Cohere pulled in another $100 million in an extension to its very recently oversubscribed funding round thanks to a valuation to the tune of $7 billion. The raise was accompanied by a new strategic partnership with chipmaker AMD, sending a clear signal that the firm’s multimodal bet wasn’t so much on the winners and losers of the generative AI wars as it was in building an infrastructure capable of competing at light speed.
A speedy add to an already oversubscribed round
The extension comes on the heels of a $500 million round that valued Cohere at $6.8 billion, further lifting the company’s valuation just weeks later. The BDC (Business Development Bank of Canada) and Nexxus Capital Management are new backers to the add-on, joining with an emphasis on data residency and national AI capacity — themes increasingly key for regulated enterprises and public-sector buyers.

Established in 2019 by Aidan Gomez, a co-author of the influential “Attention Is All You Need” paper that described the Transformer architecture, Cohere has always had its eyes on enterprise.
Instead of trying to chase down consumer chat interfaces, the company wants its pitch to be around deploy-anywhere models, security-first tooling and tight integrations with existing data stacks.
Why an AMD deal is important now for Cohere and customers
Securing a deeper partnership with AMD (already one of Cohere’s investors) achieves two strategic objectives: diversifying its compute supply and sharpening the company’s enterprise value proposition. In a market controlled by Nvidia’s GPUs, second sources are not just “nice to have.” These are working hedges against supply interruptions and price swings, as well as engines of performance-per-dollar increases.
AMD’s Instinct lineup, led by the MI300 family, has seen real-world adoption at cloud providers and research centers. MLCommons’ MLPerf benchmarks have demonstrated gradual performance increases in both training and inferencing over recent cycles, reducing the deficits in selected workloads. Along with AMD’s open software stack (ROCm) and a tipping point of support across PyTorch, Triton and major inference runtimes, the ecosystem now looks credible for production deployments instead of pilots only.
For enterprise purchasers, this is relevant in pragmatic ways — such as the reduced developer friction inherent within ROCm’s growing maturity, projects with shorter timelines enabled by increased accelerator availability, or keeping a stomping boot on TCO (total cost of ownership) and other single-vendor risk.
If Cohere tunes its models for AMD hardware as part of the deal — like kernel-level tweaks, optimizations to RAM, or quantization paths — customers could benefit with higher throughput for retrieval-augmented generation, summarization and code-assist scenarios.

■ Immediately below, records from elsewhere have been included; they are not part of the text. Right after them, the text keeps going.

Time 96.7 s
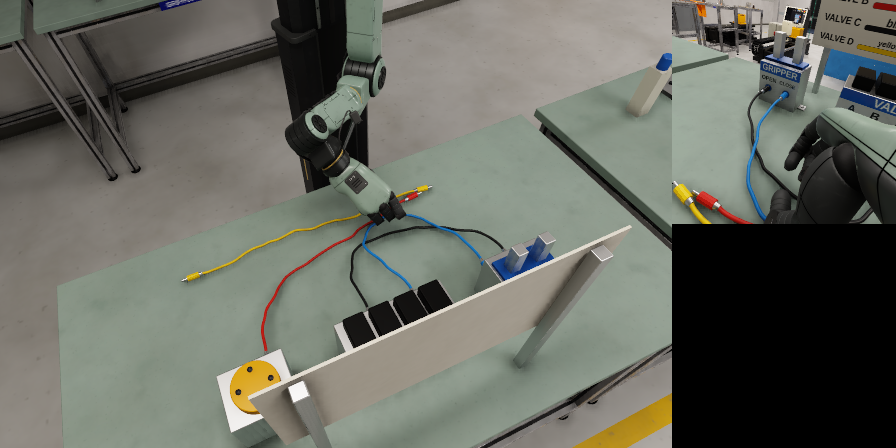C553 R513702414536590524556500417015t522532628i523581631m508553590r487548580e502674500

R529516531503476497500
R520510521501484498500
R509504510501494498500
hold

There’s also an energy attribute many CIOs notice. The power efficiency at the level of a cluster guides more and more the decisions about what to deploy in data centers with limited access to power and cooling. Vendors who bring better tokens-per-watt on actual workloads, not benchmarks, will win contracts over the next several years. Expect Cohere to play up that as a story with AMD.

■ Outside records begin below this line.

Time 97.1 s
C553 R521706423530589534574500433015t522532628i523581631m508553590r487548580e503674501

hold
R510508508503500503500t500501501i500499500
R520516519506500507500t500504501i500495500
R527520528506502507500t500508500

Enterprise-first and the AI sovereignty push
Cohere’s go-to-market has been not to herd customers into public endpoints only, but rather private, controllable deployments — be they VPCs, on-prem or hybrid footprints.

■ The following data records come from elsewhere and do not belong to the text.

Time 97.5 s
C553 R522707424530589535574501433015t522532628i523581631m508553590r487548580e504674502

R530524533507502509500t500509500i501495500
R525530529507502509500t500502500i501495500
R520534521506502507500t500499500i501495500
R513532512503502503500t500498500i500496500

That ladder is in line with an expanding regulatory lens. The EU AI Act, industry-specific regulations (financial services, healthcare), and the government procurement standards are all forcing vendors to represent provenance, minimized data exposure and clear audit trails.
Sovereignty is now a buying factor, not just a buzzword. With BDC’s involvement and a base of investors targeting Latin America and Iberia through Nexxus, Cohere can plausibly court markets where local control over data and models is of national interest. You can anticipate that to be packaged up with regional deployments, private tuning and the plug-in of IP in customer environments.
Competitive context: Create your own space
Bloomberg is chasing consumer mindshare and astronomical private valuations, while Cohere is trying to make the quieter enterprise lane its lane.
Reliability, predictable latency and security posture are all areas the procurement teams run grueling bake-offs/proof-of-value pilots against before scaling. It’s a new sort of race: less a race to viral products, and more about compliance, SLAs and cost curves.
The AMD deal is also a positioning play. As foes cozy up to Nvidia, Cohere is signaling multi-cloud, multi-silicon optionality. For customers, that can mean more rapid access to capacity and better negotiating leverage — both necessary for programs that need steady training and inference windows every quarter, but really don’t make any use of bursts of capacity when GPUs happen to be available.
What to watch next as Cohere expands AMD partnership
The near-term questions are executional: how fast Cohere can tune its models for AMD clusters; whether it delivers performance-per-dollar customers care about; and at what point its private deployment stack moves into compliance with new regulation.
Yes, there are customer logos in regulated industries where sovereignty, auditability and uptime matter more than usual that are worth tracking as well.
Bottom line: A $7 billion valuation and a chip deal to increase compute access will give Cohere new momentum. If it can translate that into quicker delivery and lower per-unit costs for enterprise implementations, the company has a chance to play well above its weight class in a market where infrastructure strategy is largely shaping who will win out on the next wave of AI adoption.